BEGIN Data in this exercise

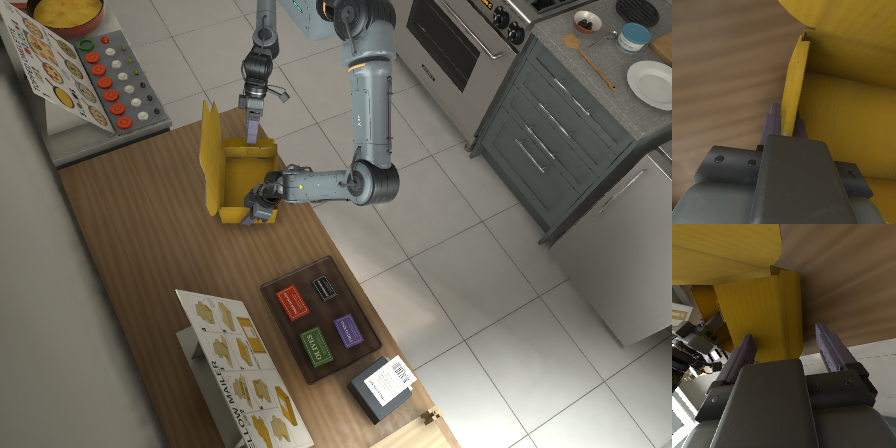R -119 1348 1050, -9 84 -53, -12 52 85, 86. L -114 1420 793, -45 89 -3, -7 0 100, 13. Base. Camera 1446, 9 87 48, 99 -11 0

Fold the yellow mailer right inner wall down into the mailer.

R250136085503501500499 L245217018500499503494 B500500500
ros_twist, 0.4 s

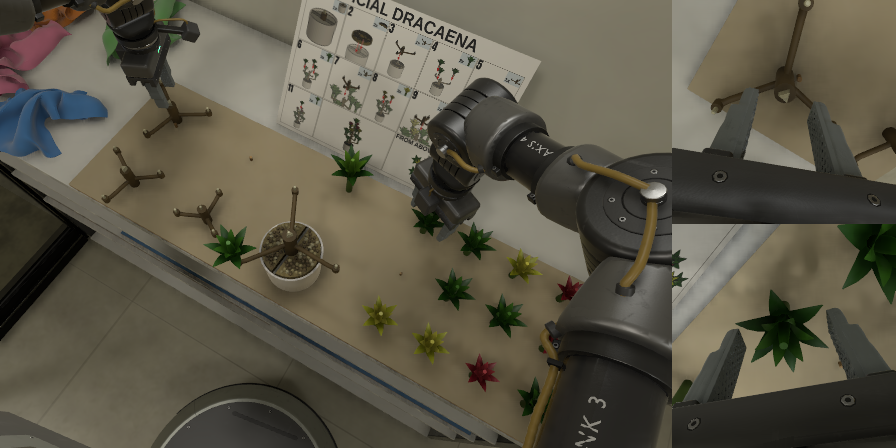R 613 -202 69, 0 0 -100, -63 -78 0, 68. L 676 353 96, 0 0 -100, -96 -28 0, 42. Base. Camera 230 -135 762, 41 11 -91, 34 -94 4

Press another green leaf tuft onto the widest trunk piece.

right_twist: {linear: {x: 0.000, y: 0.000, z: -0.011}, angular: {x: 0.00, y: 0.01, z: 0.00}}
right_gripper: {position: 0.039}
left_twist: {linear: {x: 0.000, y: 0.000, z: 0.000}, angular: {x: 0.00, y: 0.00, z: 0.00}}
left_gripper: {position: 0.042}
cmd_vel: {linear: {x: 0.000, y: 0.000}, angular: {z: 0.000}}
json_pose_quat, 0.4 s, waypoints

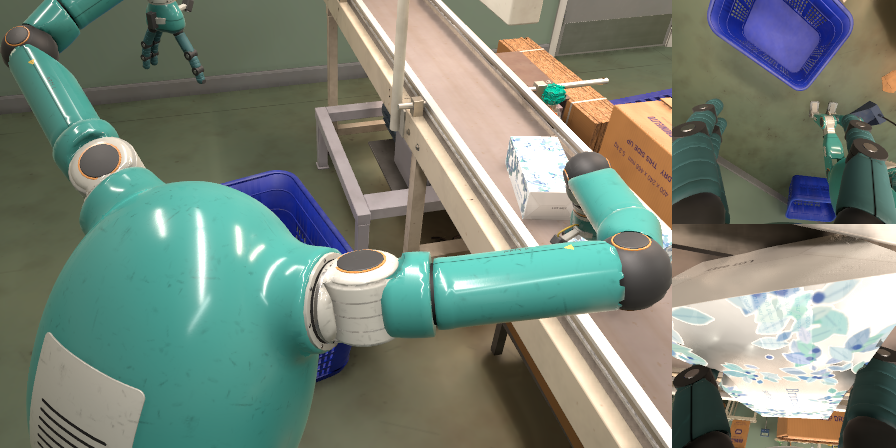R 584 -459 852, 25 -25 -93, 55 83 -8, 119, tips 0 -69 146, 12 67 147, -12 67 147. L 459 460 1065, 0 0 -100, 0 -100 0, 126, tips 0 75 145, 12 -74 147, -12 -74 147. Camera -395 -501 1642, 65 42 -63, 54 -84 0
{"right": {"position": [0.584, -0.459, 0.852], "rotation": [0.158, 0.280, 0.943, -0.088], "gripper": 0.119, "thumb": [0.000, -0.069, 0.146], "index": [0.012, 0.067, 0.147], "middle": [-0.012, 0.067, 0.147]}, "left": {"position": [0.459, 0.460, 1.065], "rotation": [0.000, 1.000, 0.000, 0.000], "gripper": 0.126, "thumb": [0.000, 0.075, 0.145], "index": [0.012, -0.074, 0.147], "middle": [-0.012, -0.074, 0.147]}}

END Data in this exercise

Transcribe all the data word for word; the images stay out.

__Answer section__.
R -119 1348 1050, -9 84 -53, -12 52 85, 86. L -114 1420 793, -45 89 -3, -7 0 100, 13. Base. Camera 1446, 9 87 48, 99 -11 0

Fold the yellow mailer right inner wall down into the mailer.

R250136085503501500499 L245217018500499503494 B500500500
ros_twist, 0.4 s

R 613 -202 69, 0 0 -100, -63 -78 0, 68. L 676 353 96, 0 0 -100, -96 -28 0, 42. Base. Camera 230 -135 762, 41 11 -91, 34 -94 4

Press another green leaf tuft onto the widest trunk piece.

right_twist: {linear: {x: 0.000, y: 0.000, z: -0.011}, angular: {x: 0.00, y: 0.01, z: 0.00}}
right_gripper: {position: 0.039}
left_twist: {linear: {x: 0.000, y: 0.000, z: 0.000}, angular: {x: 0.00, y: 0.00, z: 0.00}}
left_gripper: {position: 0.042}
cmd_vel: {linear: {x: 0.000, y: 0.000}, angular: {z: 0.000}}
json_pose_quat, 0.4 s, waypoints

R 584 -459 852, 25 -25 -93, 55 83 -8, 119, tips 0 -69 146, 12 67 147, -12 67 147. L 459 460 1065, 0 0 -100, 0 -100 0, 126, tips 0 75 145, 12 -74 147, -12 -74 147. Camera -395 -501 1642, 65 42 -63, 54 -84 0
{"right": {"position": [0.584, -0.459, 0.852], "rotation": [0.158, 0.280, 0.943, -0.088], "gripper": 0.119, "thumb": [0.000, -0.069, 0.146], "index": [0.012, 0.067, 0.147], "middle": [-0.012, 0.067, 0.147]}, "left": {"position": [0.459, 0.460, 1.065], "rotation": [0.000, 1.000, 0.000, 0.000], "gripper": 0.126, "thumb": [0.000, 0.075, 0.145], "index": [0.012, -0.074, 0.147], "middle": [-0.012, -0.074, 0.147]}}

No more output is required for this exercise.